Fertility care is expensive — a single IVF cycle runs $15,000–$30,000 — and most of it is HSA-eligible. The IRS treats infertility treatment as qualified medical care because it addresses a physical condition affecting bodily function. That means tax-free dollars for a category of spending where the savings are measured in thousands. Here's exactly what qualifies, what doesn't, and where the gray areas are.
What's Clearly HSA-Eligible
- IVF (in vitro fertilization) — the full cycle: monitoring, egg retrieval, lab fees, embryo transfer
- IUI (intrauterine insemination)
- Fertility medications — injectables, hormones, ovulation stimulants (prescription)
- Diagnostic testing — semen analysis, hormone panels, hysterosalpingograms, genetic carrier screening
- Fertility-clinic consultations and monitoring ultrasounds
- Egg, sperm, and embryo freezing when done as part of treatment for a medical condition (including before chemotherapy or other fertility-threatening treatment)
- Surgery to reverse a prior sterilization, or to treat conditions like endometriosis or varicocele affecting fertility
The Storage Question
Ongoing annual storage fees for frozen eggs, sperm, or embryos are eligible when the freezing was medically necessary and there's a current intent to use them for the account holder's (or spouse's/dependent's) treatment. Storage purely for elective "someday maybe" reasons is shakier — keep documentation of the medical rationale. When the freezing is tied to a diagnosed condition or pending fertility-threatening treatment (e.g., cancer), storage is on solid ground.
Egg Freezing Without a Diagnosis
Elective egg freezing — freezing eggs for future use with no current infertility diagnosis — sits in a gray zone. The IRS hasn't issued definitive guidance for purely elective preservation.

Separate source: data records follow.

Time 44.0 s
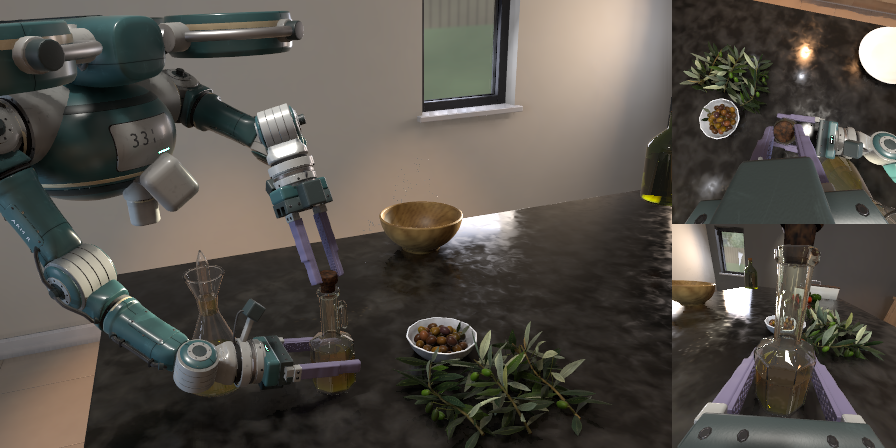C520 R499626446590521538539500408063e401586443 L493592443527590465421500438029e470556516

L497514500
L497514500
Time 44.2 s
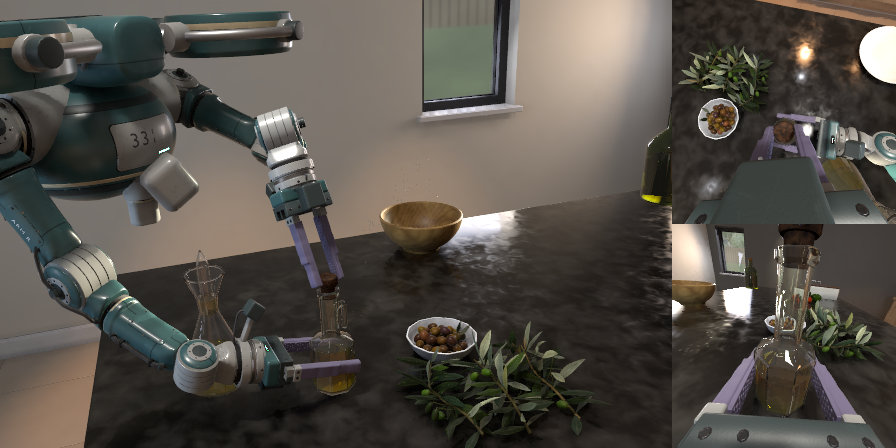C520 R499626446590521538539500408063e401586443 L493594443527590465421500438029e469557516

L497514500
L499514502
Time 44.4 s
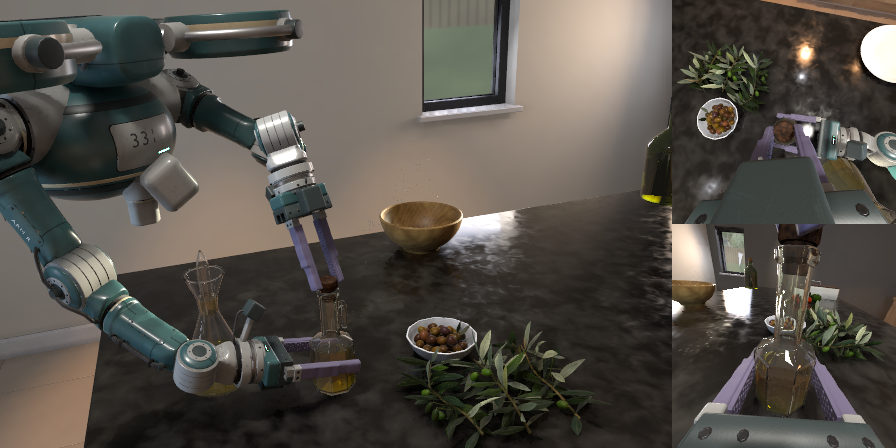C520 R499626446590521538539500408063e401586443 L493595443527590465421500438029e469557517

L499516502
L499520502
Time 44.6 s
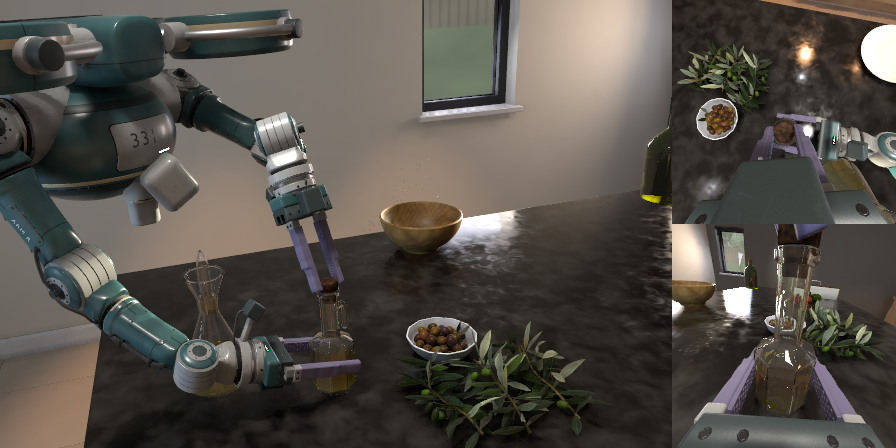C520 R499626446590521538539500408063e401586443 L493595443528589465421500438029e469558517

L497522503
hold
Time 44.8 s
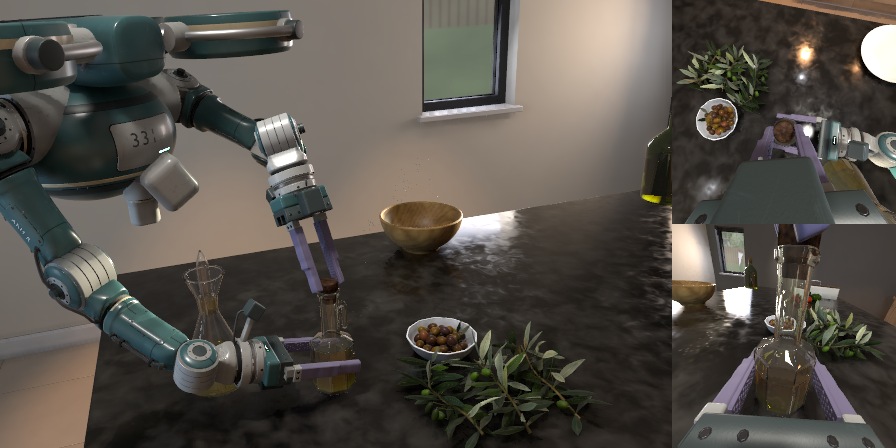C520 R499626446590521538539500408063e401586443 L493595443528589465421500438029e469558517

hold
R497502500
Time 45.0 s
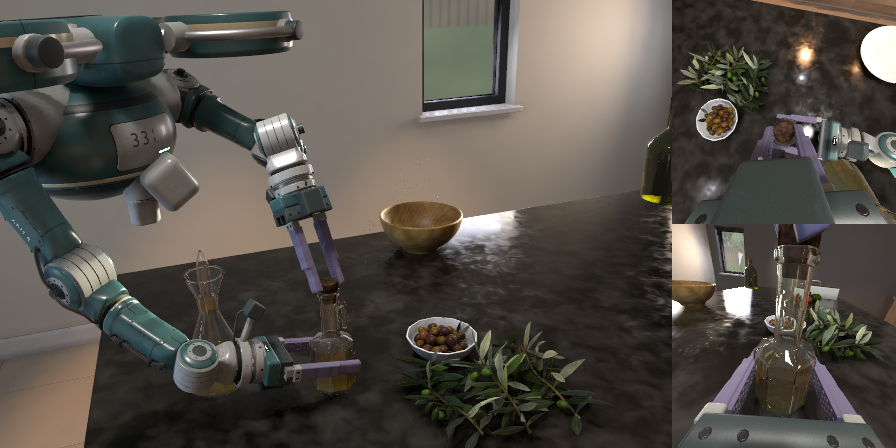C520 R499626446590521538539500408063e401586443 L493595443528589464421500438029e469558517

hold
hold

The conservative position: it's eligible when tied to a medical reason (impending chemo, a diagnosed condition that threatens future fertility) and uncertain when purely elective. If you're freezing electively, a Letter of Medical Necessity from your physician documenting the medical rationale strengthens your position considerably.
Donor and Surrogacy Expenses (The Hard Part)
This is where it gets restrictive. The IRS has historically taken the position that expenses for another person who is not you, your spouse, or your dependent are not qualified medical expenses. That means:
- Donor eggs/sperm: The cost of the donor material and the procedures performed on you (implantation, your monitoring) are generally eligible. Medical expenses incurred by the donor are generally not.
- Surrogacy: Medical expenses for a gestational carrier are generally not HSA-eligible because the carrier isn't you, your spouse, or your dependent. Some of these cases are litigated and evolving — get tax advice for a specific situation.
- Agency and legal fees: Not medical expenses; not eligible.
This is the single most common place people overspend their HSA on fertility and create an audit problem. When in doubt, treat donor/surrogate third-party costs as not eligible unless a tax professional advises otherwise.
What's Not Eligible
- Surrogate/gestational carrier medical bills and compensation
- Adoption fees (not a medical expense at all)
- Agency, legal, and travel-coordination fees
- Elective gender selection without medical indication
- Supplements and "fertility vitamins" marketed for general wellness (eligible only with an LMN for a specific deficiency)
How to Pay and Document
Fertility clinics bill in large, lumpy amounts. Two practical approaches:
- Pay directly from the HSA if you have the balance — simplest audit trail.
- Use the shoebox strategy — pay out of pocket, save the itemized superbill and proof of payment, reimburse yourself later (even years later). Useful when a cycle's cost exceeds your current HSA balance.
Keep itemized invoices with CPT codes, not just credit-card receipts. Fertility clinics can produce these on request. File them with your other records — see receipt storage tips.
Stack an LPFSA and Front-Load the HSA
In a treatment year you'll blow through the family deductible and out-of-pocket max. Moves that compound the savings:
- Front-load the HSA to the family max ($8,750 in 2026) early in the year so funds are available when the clinic bills. See 2026 limits.
- Run dental/vision through a Limited Purpose FSA so HSA dollars stay focused on fertility care.
- If treatment succeeds, roll straight into the having a baby with an HSA playbook.
The Bottom Line
Your own fertility treatment — IVF, IUI, medications, diagnostics, medically-indicated freezing — is HSA-eligible and one of the highest-value uses of the account. The danger zone is third-party costs (donors, surrogates) and purely elective preservation, where eligibility narrows fast. Document the medical rationale, keep itemized invoices, and get tax advice on donor/surrogacy specifics. Browse the eligible items directory when unsure, and model the tax savings in the HSA ROI calculator.